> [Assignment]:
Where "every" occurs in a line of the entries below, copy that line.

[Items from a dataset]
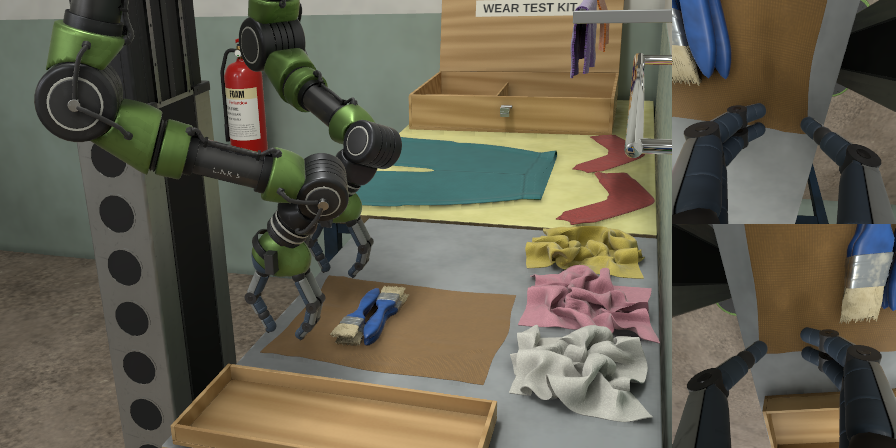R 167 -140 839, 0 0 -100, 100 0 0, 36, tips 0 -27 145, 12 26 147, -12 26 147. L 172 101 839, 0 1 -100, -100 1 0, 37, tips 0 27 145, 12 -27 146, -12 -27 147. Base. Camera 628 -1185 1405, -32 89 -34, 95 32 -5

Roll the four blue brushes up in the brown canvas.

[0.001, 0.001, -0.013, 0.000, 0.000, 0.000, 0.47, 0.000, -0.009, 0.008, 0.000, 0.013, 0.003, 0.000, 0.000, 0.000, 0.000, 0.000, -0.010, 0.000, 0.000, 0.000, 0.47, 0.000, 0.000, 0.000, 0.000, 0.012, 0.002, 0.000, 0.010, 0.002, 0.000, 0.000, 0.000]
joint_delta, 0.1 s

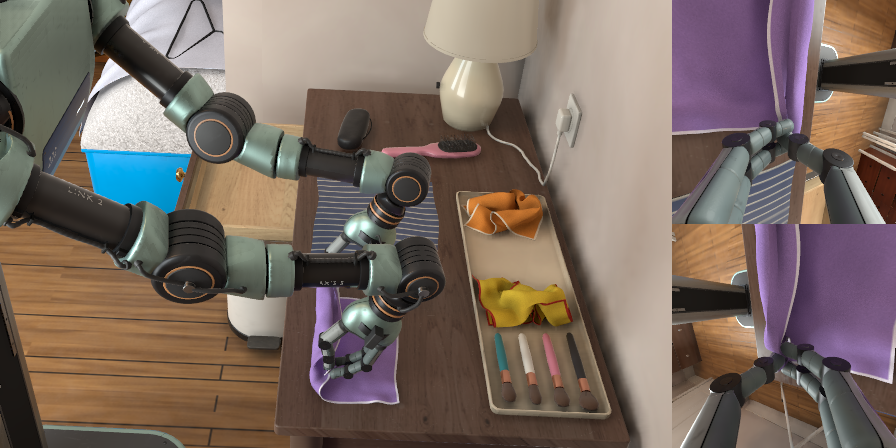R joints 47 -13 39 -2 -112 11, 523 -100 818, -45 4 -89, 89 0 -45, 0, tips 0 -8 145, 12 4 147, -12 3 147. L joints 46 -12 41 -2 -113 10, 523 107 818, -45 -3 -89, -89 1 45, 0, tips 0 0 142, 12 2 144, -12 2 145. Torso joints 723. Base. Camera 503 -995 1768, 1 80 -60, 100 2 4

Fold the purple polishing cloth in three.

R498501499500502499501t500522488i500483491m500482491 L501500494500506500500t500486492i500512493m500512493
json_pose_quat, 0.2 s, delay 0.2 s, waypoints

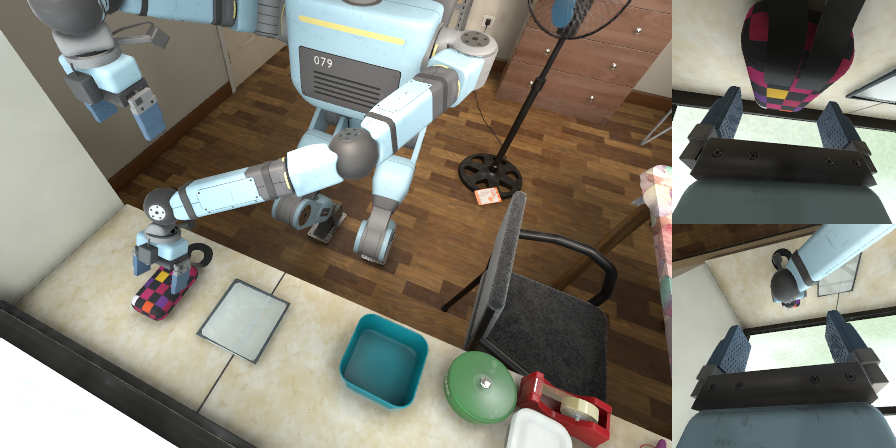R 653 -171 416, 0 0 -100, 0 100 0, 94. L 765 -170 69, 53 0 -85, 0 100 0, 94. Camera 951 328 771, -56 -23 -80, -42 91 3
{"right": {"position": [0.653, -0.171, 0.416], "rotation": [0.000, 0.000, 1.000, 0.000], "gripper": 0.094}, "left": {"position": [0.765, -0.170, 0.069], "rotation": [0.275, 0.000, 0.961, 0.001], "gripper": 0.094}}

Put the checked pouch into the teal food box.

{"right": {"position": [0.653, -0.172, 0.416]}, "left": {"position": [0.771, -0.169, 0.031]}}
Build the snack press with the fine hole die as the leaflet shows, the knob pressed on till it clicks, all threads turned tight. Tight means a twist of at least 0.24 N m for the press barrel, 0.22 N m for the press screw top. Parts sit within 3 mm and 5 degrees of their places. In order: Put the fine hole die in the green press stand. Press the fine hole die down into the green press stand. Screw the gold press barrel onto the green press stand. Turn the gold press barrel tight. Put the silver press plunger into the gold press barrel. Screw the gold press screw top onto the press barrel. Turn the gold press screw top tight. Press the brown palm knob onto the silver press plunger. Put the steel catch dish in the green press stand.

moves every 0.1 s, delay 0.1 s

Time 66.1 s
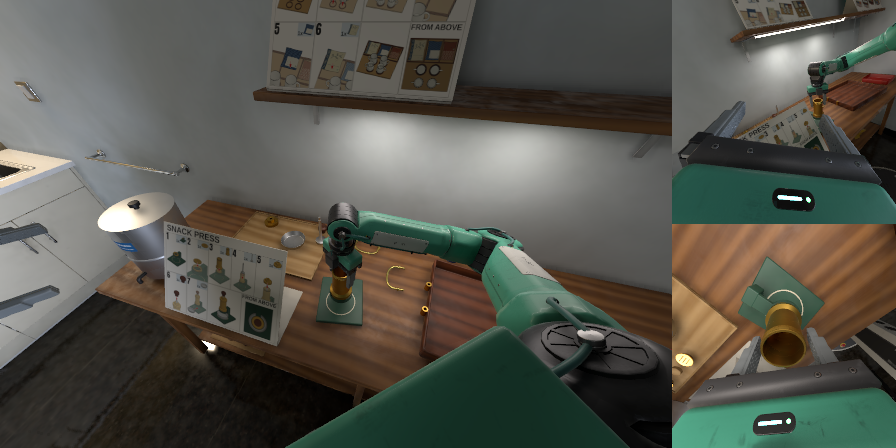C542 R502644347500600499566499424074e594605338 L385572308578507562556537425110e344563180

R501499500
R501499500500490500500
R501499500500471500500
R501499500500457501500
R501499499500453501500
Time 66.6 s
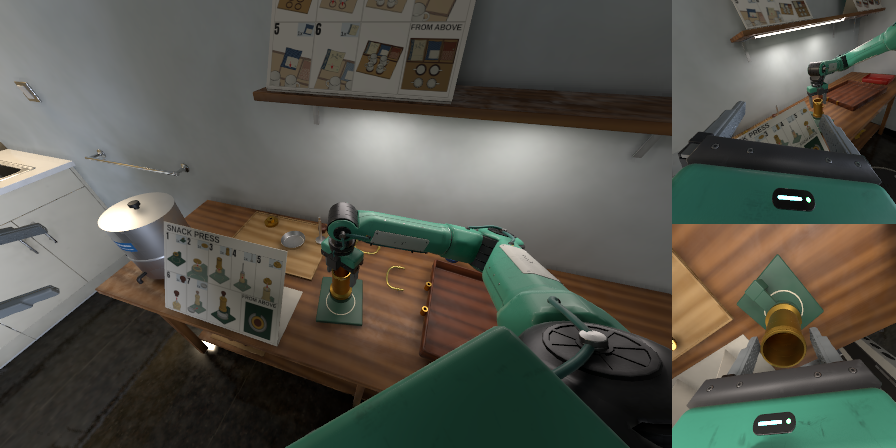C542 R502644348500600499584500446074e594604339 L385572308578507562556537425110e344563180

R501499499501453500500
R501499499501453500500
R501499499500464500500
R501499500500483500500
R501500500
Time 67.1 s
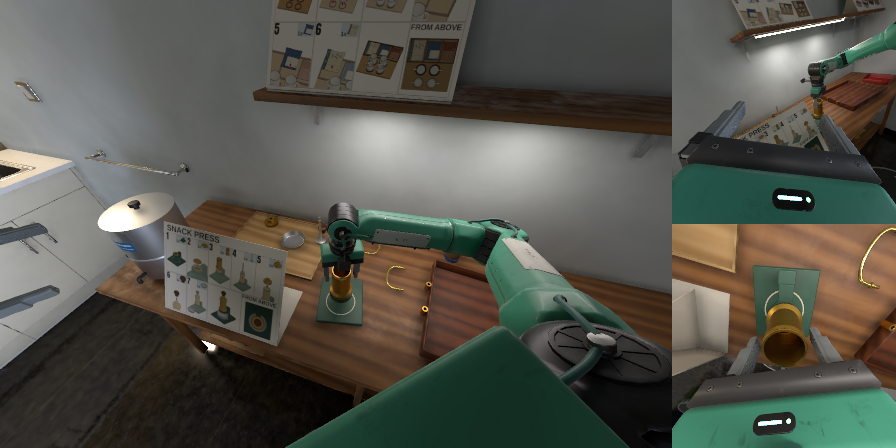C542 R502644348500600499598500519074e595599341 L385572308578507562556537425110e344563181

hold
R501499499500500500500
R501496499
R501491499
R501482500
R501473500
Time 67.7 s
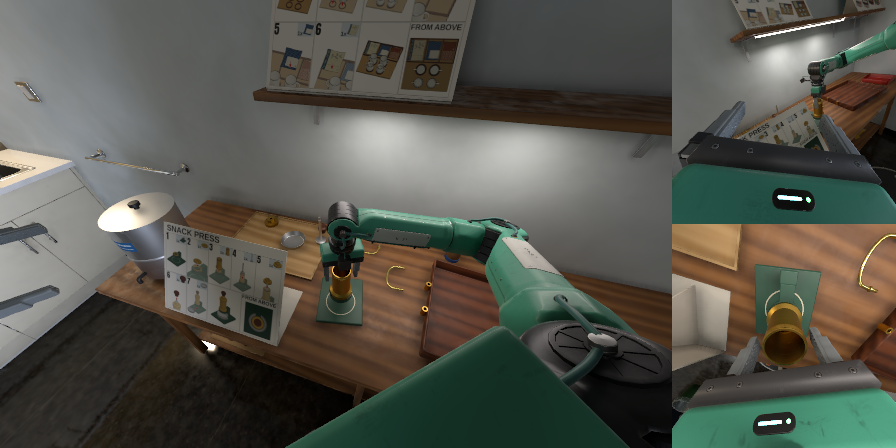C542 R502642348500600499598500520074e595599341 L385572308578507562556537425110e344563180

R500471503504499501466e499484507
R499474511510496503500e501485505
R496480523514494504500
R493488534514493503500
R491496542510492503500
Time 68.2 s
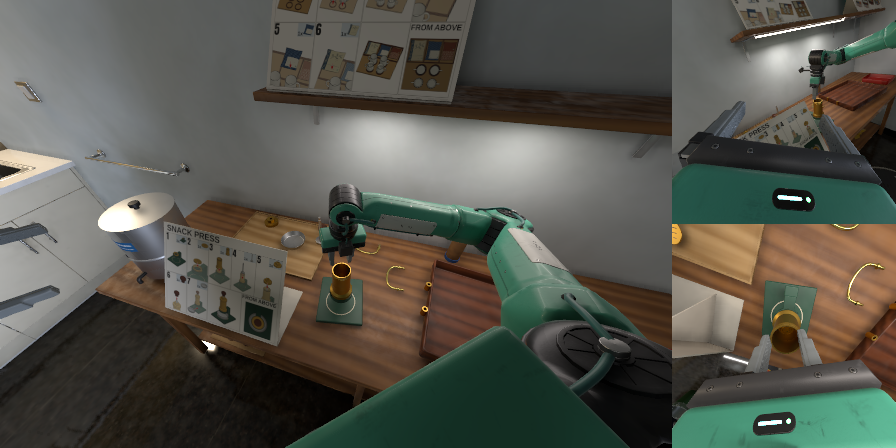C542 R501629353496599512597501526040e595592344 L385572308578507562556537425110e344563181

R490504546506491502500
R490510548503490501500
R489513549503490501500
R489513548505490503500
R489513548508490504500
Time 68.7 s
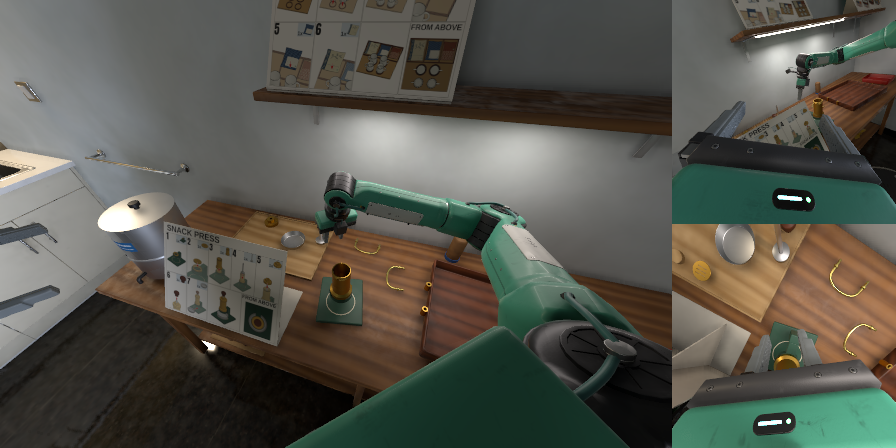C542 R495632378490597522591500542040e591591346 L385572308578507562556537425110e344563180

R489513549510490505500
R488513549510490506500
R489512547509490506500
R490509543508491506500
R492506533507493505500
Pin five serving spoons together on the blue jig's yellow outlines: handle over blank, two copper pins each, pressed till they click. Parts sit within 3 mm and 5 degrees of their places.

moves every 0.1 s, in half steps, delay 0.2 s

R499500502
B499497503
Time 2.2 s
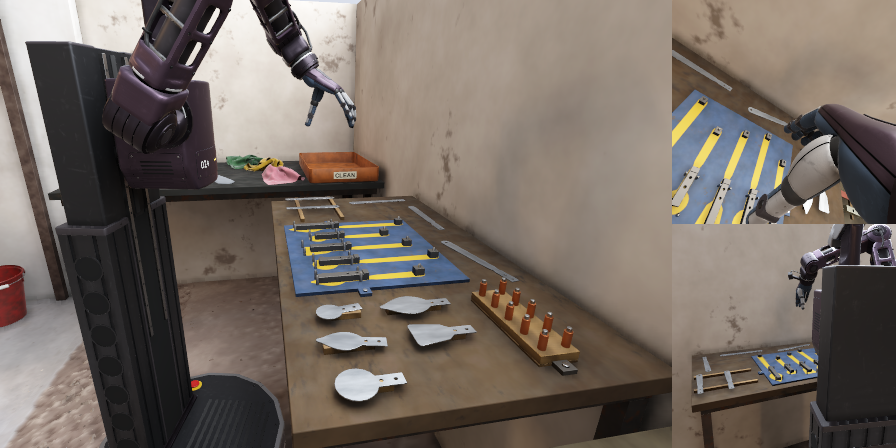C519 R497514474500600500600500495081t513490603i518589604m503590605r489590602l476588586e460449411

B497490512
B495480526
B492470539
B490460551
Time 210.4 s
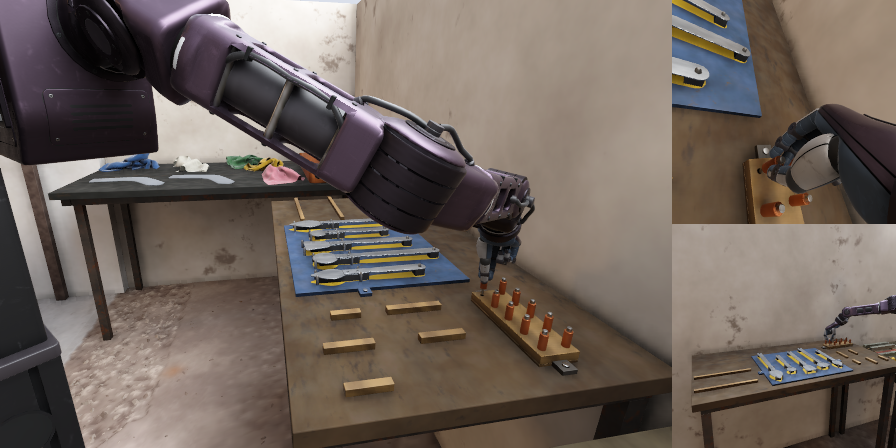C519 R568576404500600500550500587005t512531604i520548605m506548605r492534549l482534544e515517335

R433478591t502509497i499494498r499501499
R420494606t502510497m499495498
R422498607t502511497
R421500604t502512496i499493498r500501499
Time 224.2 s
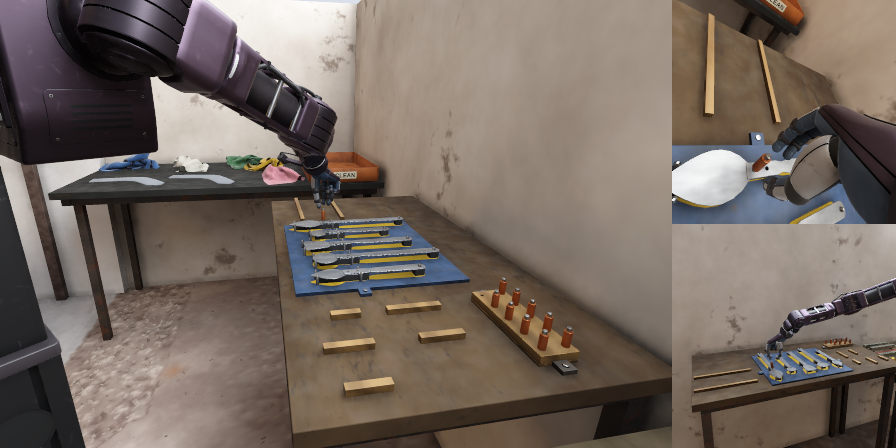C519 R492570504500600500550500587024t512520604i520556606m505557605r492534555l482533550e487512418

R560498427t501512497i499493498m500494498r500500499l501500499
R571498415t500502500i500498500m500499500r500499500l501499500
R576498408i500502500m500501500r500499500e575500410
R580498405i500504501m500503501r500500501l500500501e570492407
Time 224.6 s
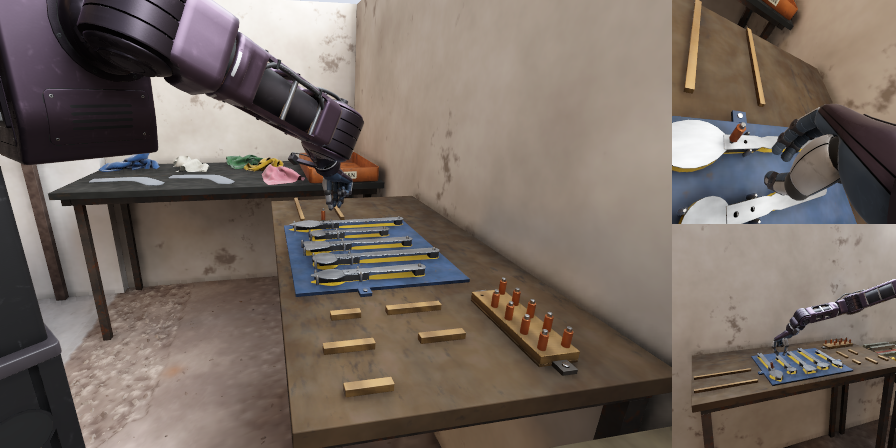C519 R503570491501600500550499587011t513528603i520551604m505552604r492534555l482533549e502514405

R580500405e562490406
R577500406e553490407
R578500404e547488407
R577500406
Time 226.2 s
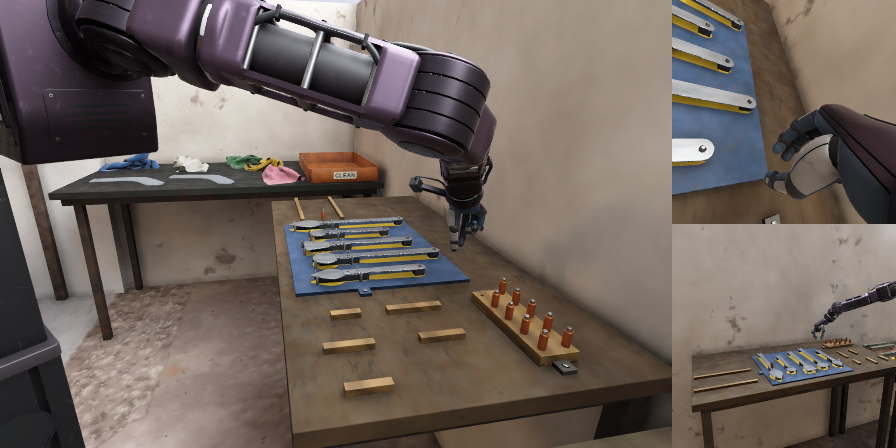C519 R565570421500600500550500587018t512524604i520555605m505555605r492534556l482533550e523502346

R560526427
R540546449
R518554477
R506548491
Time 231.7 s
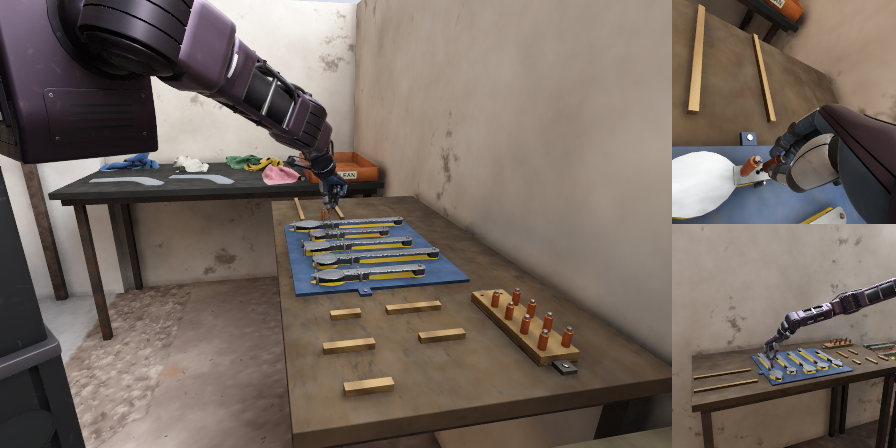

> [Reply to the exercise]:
moves every 0.1 s, delay 0.1 s
moves every 0.1 s, in half steps, delay 0.2 s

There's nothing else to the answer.